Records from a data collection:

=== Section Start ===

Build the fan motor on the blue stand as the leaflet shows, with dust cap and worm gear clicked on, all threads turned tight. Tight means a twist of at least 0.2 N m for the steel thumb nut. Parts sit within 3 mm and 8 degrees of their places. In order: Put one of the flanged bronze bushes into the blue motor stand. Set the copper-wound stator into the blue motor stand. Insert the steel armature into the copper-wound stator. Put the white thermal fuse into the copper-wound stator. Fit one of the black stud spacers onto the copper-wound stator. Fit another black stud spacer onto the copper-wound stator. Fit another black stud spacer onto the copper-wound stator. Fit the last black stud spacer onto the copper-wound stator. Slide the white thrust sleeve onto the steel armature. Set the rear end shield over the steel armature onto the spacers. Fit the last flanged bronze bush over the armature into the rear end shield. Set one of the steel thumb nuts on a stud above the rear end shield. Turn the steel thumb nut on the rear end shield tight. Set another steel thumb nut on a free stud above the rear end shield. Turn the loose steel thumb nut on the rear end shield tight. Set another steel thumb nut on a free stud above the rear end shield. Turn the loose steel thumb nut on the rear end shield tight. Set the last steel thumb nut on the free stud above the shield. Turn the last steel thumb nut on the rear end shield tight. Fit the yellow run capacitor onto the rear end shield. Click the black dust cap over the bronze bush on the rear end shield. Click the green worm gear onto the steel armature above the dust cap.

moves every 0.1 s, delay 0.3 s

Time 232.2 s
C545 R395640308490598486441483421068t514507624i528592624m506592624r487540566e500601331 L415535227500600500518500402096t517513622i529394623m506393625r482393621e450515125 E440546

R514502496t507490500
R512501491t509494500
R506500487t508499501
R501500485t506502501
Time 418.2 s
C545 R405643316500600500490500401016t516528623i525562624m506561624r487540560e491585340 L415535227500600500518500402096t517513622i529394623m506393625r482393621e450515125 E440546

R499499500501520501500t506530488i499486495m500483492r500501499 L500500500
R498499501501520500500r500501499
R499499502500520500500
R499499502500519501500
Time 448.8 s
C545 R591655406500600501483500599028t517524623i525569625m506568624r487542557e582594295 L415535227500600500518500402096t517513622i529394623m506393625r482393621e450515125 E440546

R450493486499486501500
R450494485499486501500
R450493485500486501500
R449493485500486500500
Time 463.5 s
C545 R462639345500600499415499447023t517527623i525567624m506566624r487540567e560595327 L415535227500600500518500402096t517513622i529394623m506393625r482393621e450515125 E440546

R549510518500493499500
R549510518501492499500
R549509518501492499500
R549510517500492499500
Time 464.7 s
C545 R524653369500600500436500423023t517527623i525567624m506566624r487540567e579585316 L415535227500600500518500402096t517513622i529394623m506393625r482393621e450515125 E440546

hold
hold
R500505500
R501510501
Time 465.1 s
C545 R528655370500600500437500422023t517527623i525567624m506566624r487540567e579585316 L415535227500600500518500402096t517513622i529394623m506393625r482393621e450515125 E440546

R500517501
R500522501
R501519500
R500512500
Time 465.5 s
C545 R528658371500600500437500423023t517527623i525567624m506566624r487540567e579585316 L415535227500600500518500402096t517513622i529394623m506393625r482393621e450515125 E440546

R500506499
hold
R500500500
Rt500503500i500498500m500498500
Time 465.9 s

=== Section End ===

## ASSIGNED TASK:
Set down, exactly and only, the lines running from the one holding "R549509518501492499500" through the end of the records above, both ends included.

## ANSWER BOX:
R549509518501492499500
R549510517500492499500
Time 464.7 s
C545 R524653369500600500436500423023t517527623i525567624m506566624r487540567e579585316 L415535227500600500518500402096t517513622i529394623m506393625r482393621e450515125 E440546

hold
hold
R500505500
R501510501
Time 465.1 s
C545 R528655370500600500437500422023t517527623i525567624m506566624r487540567e579585316 L415535227500600500518500402096t517513622i529394623m506393625r482393621e450515125 E440546

R500517501
R500522501
R501519500
R500512500
Time 465.5 s
C545 R528658371500600500437500423023t517527623i525567624m506566624r487540567e579585316 L415535227500600500518500402096t517513622i529394623m506393625r482393621e450515125 E440546

R500506499
hold
R500500500
Rt500503500i500498500m500498500
Time 465.9 s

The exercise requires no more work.